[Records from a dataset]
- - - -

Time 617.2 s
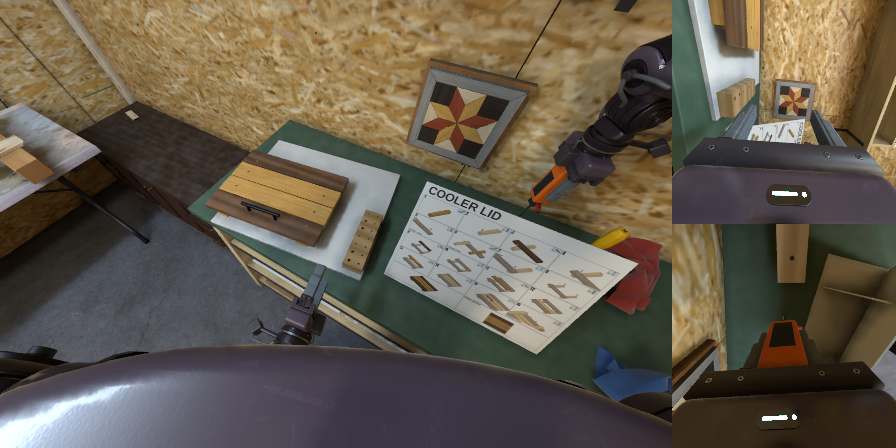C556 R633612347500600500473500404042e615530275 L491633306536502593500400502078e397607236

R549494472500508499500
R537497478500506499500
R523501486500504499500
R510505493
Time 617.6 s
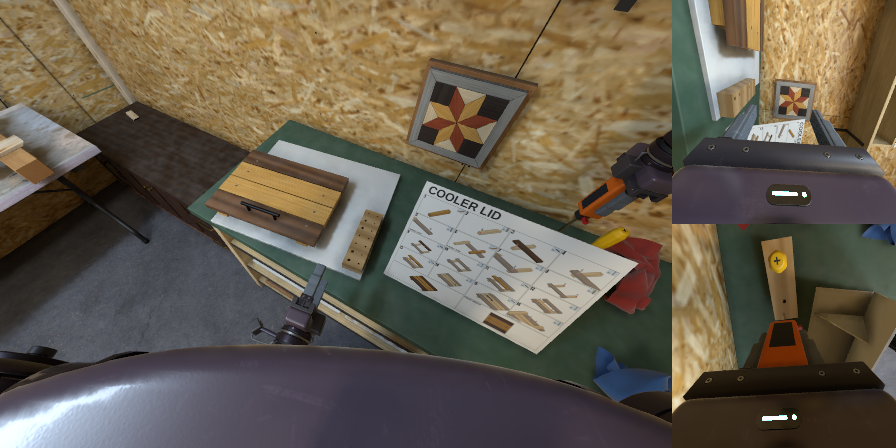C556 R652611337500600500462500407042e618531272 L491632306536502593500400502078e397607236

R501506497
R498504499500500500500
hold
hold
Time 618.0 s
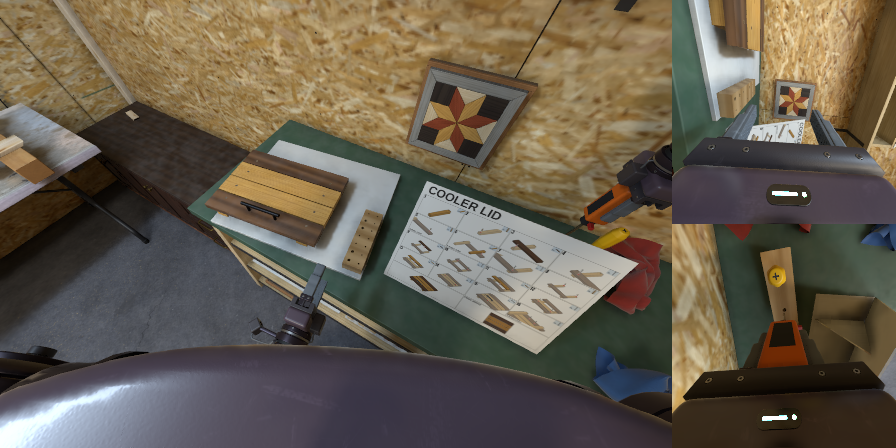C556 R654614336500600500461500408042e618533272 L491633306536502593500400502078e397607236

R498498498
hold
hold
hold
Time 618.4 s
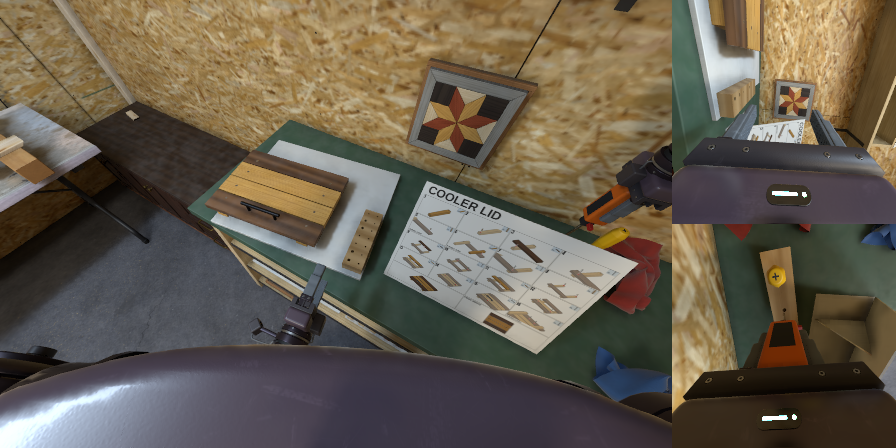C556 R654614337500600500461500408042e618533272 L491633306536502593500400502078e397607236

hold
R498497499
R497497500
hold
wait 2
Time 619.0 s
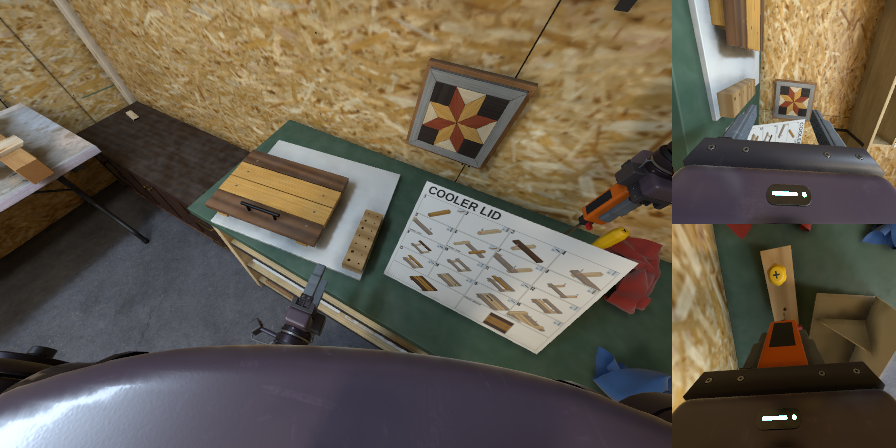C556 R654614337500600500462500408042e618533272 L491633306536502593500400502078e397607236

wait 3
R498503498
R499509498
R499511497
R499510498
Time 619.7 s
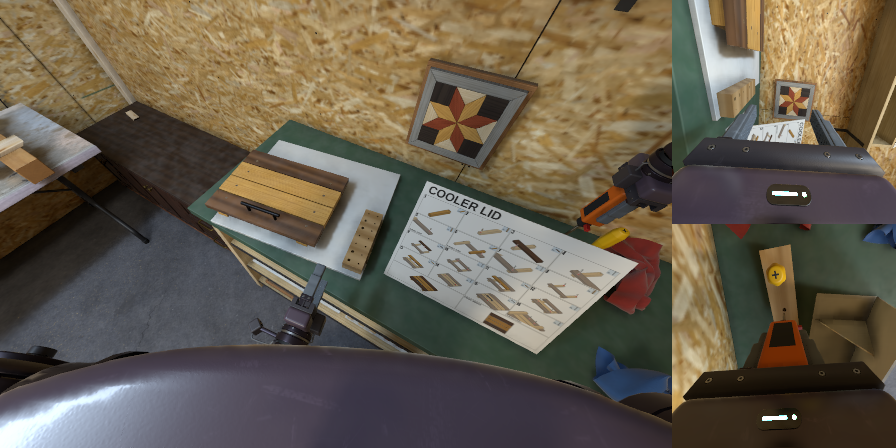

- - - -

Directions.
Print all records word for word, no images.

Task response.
Time 617.2 s
C556 R633612347500600500473500404042e615530275 L491633306536502593500400502078e397607236

R549494472500508499500
R537497478500506499500
R523501486500504499500
R510505493
Time 617.6 s
C556 R652611337500600500462500407042e618531272 L491632306536502593500400502078e397607236

R501506497
R498504499500500500500
hold
hold
Time 618.0 s
C556 R654614336500600500461500408042e618533272 L491633306536502593500400502078e397607236

R498498498
hold
hold
hold
Time 618.4 s
C556 R654614337500600500461500408042e618533272 L491633306536502593500400502078e397607236

hold
R498497499
R497497500
hold
wait 2
Time 619.0 s
C556 R654614337500600500462500408042e618533272 L491633306536502593500400502078e397607236

wait 3
R498503498
R499509498
R499511497
R499510498
Time 619.7 s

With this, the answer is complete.